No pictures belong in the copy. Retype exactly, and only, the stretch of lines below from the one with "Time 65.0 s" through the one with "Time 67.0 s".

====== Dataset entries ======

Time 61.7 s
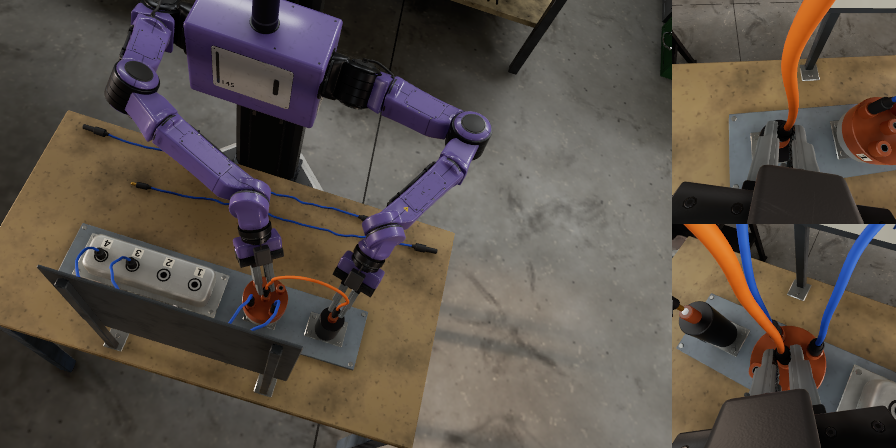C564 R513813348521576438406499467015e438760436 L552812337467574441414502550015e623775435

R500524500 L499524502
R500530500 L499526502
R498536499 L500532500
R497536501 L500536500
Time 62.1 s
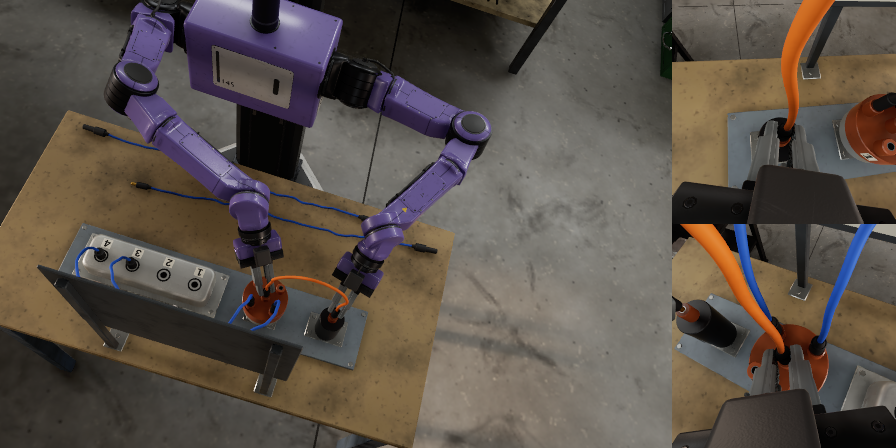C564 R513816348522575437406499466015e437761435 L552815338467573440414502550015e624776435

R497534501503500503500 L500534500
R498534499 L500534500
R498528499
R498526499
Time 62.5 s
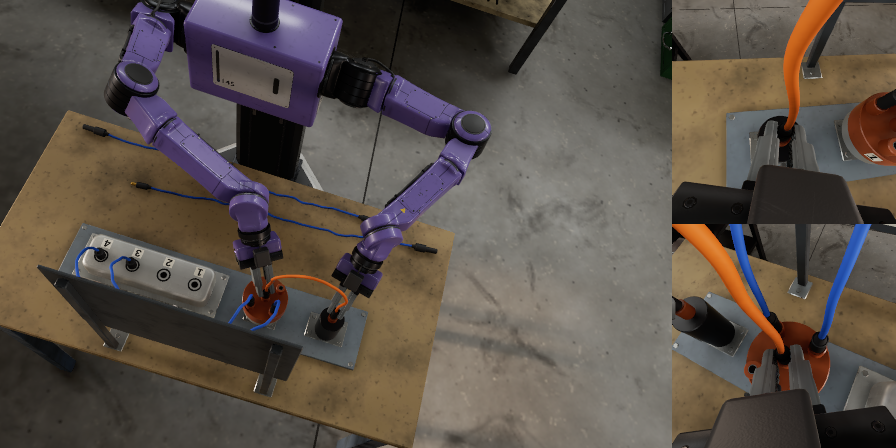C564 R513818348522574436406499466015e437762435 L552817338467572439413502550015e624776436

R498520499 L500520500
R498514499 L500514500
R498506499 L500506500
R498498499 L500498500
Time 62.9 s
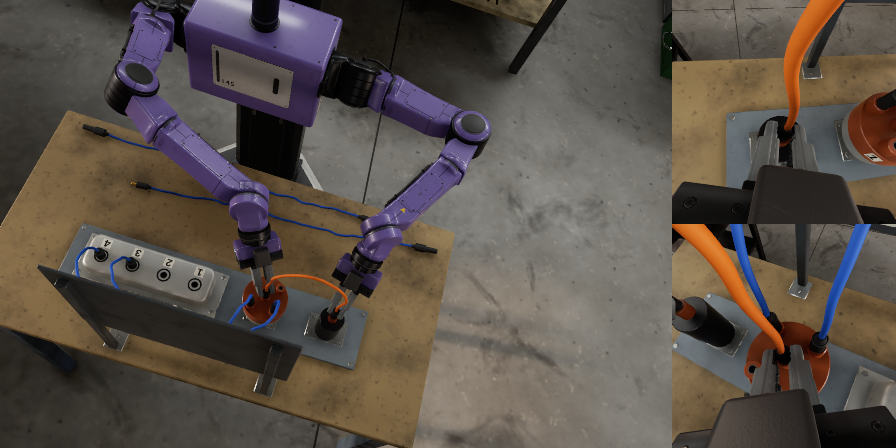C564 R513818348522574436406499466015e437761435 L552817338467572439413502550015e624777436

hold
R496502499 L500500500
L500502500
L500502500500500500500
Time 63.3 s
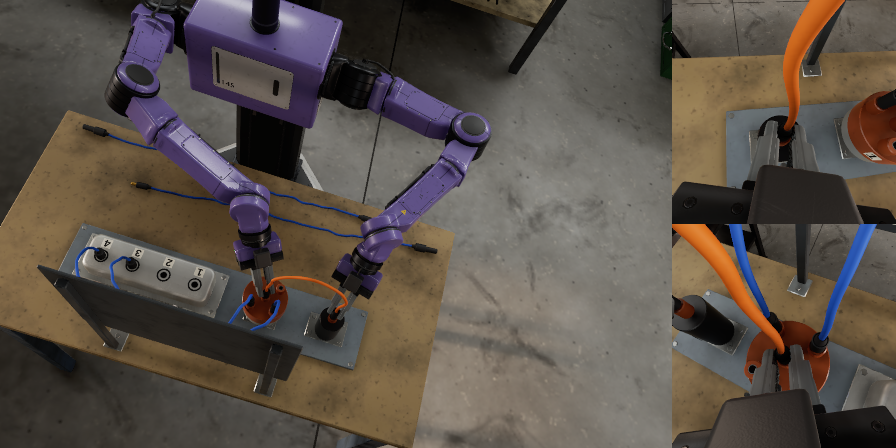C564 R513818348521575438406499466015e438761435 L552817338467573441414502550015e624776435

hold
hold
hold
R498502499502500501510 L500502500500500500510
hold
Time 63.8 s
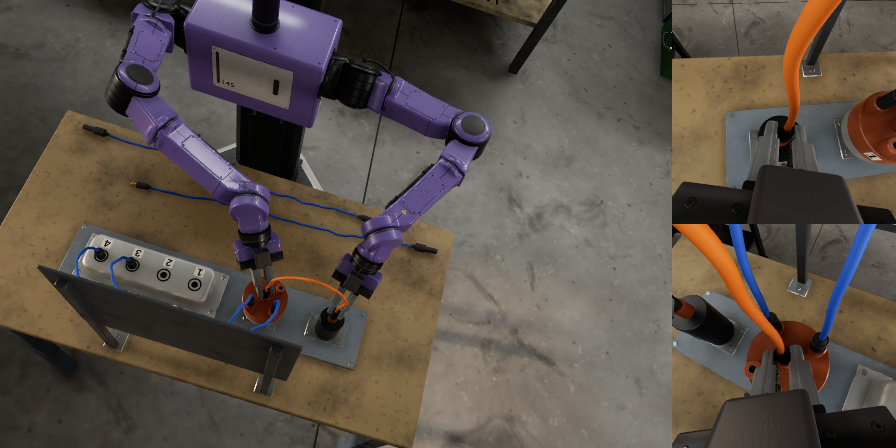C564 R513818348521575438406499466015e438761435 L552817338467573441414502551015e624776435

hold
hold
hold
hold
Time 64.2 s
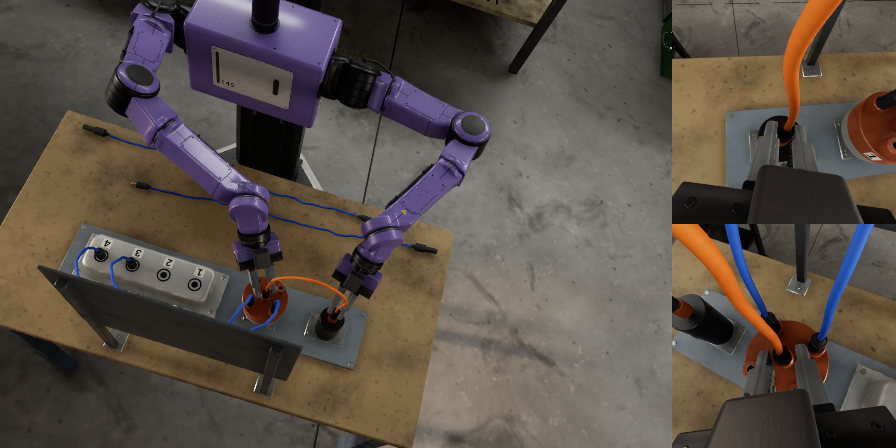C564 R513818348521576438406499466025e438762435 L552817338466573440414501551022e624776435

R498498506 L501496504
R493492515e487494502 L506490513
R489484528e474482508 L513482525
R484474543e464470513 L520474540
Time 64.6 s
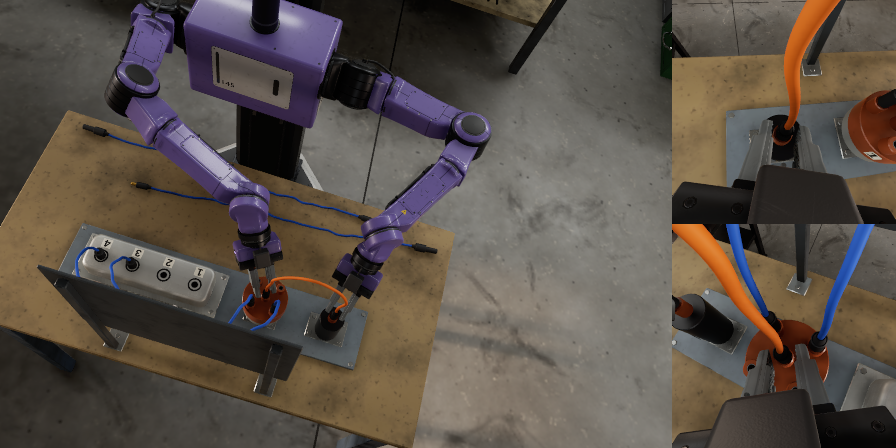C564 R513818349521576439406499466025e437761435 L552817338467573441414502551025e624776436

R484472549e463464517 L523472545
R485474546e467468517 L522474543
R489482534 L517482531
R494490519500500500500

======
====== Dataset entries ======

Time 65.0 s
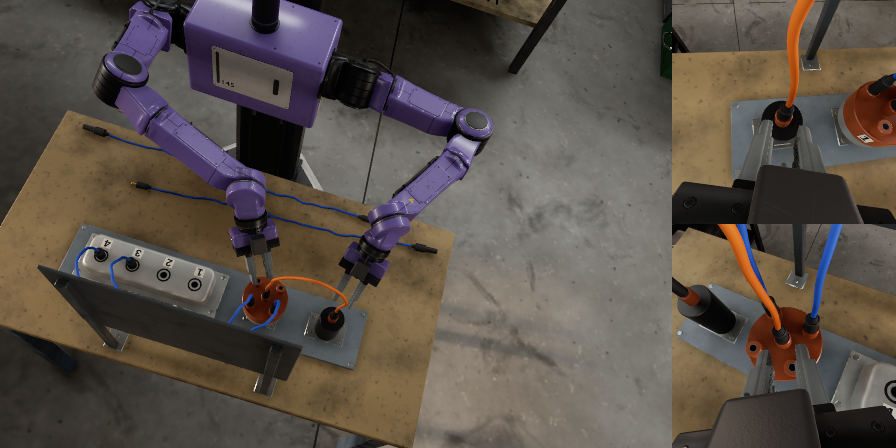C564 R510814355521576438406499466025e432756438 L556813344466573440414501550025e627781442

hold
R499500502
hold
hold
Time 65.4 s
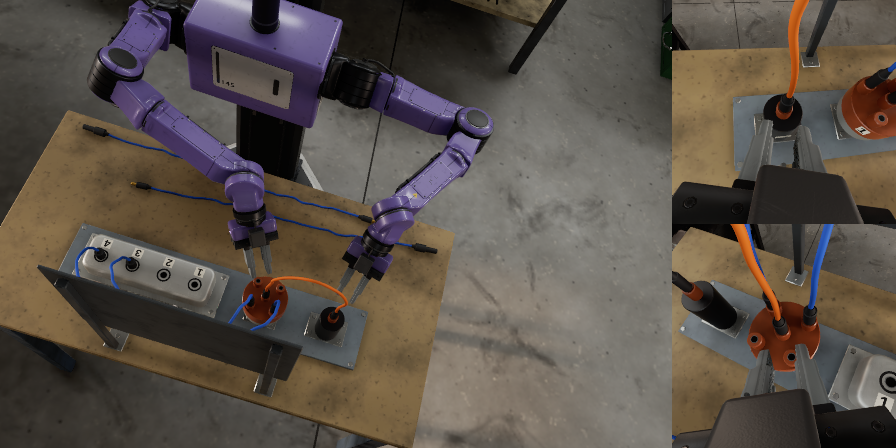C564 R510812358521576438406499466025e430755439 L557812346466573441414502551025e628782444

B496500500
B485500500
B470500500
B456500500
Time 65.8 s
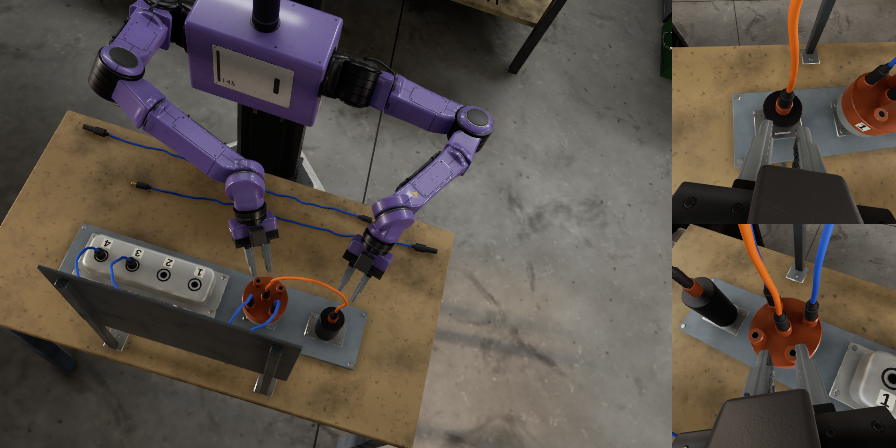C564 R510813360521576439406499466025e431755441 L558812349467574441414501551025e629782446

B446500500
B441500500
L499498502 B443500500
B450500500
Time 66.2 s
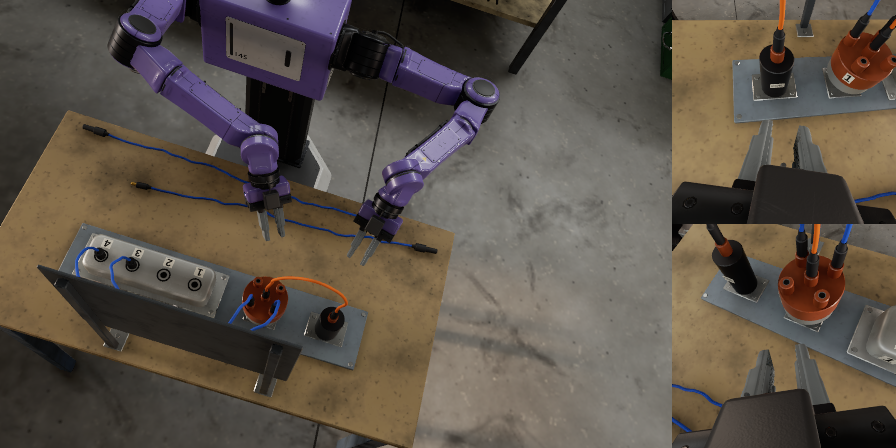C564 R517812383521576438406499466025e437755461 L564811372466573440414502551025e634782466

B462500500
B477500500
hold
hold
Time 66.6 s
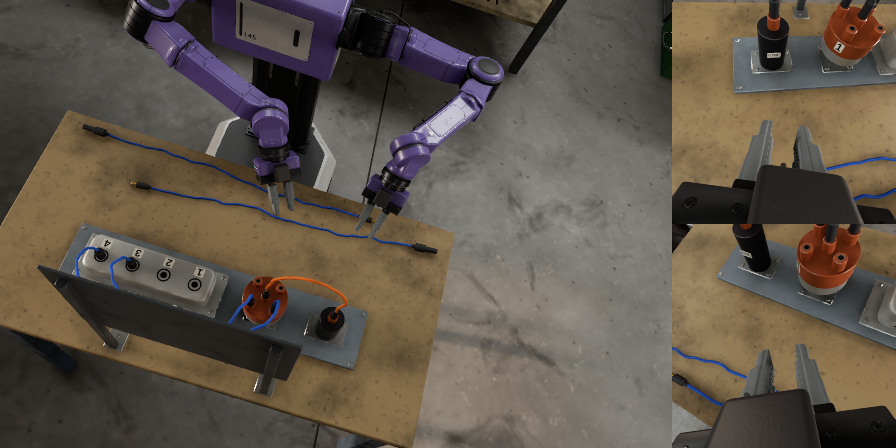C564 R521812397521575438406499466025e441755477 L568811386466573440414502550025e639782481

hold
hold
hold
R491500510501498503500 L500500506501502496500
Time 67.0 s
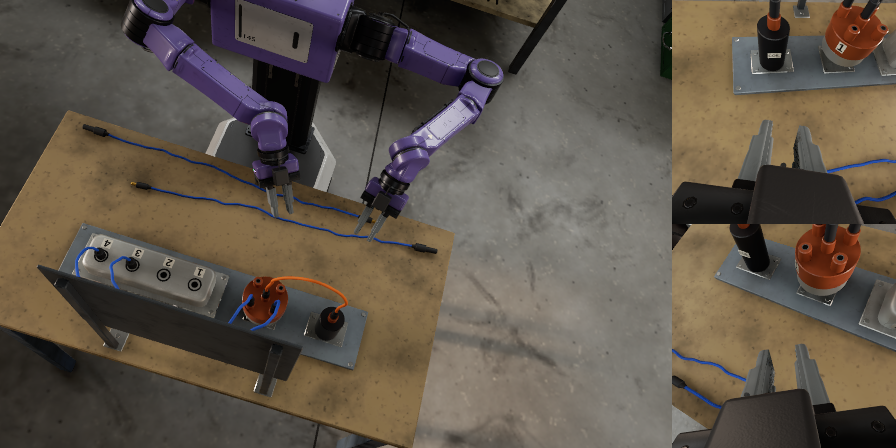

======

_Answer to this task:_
Time 65.0 s
C564 R510814355521576438406499466025e432756438 L556813344466573440414501550025e627781442

hold
R499500502
hold
hold
Time 65.4 s
C564 R510812358521576438406499466025e430755439 L557812346466573441414502551025e628782444

B496500500
B485500500
B470500500
B456500500
Time 65.8 s
C564 R510813360521576439406499466025e431755441 L558812349467574441414501551025e629782446

B446500500
B441500500
L499498502 B443500500
B450500500
Time 66.2 s
C564 R517812383521576438406499466025e437755461 L564811372466573440414502551025e634782466

B462500500
B477500500
hold
hold
Time 66.6 s
C564 R521812397521575438406499466025e441755477 L568811386466573440414502550025e639782481

hold
hold
hold
R491500510501498503500 L500500506501502496500
Time 67.0 s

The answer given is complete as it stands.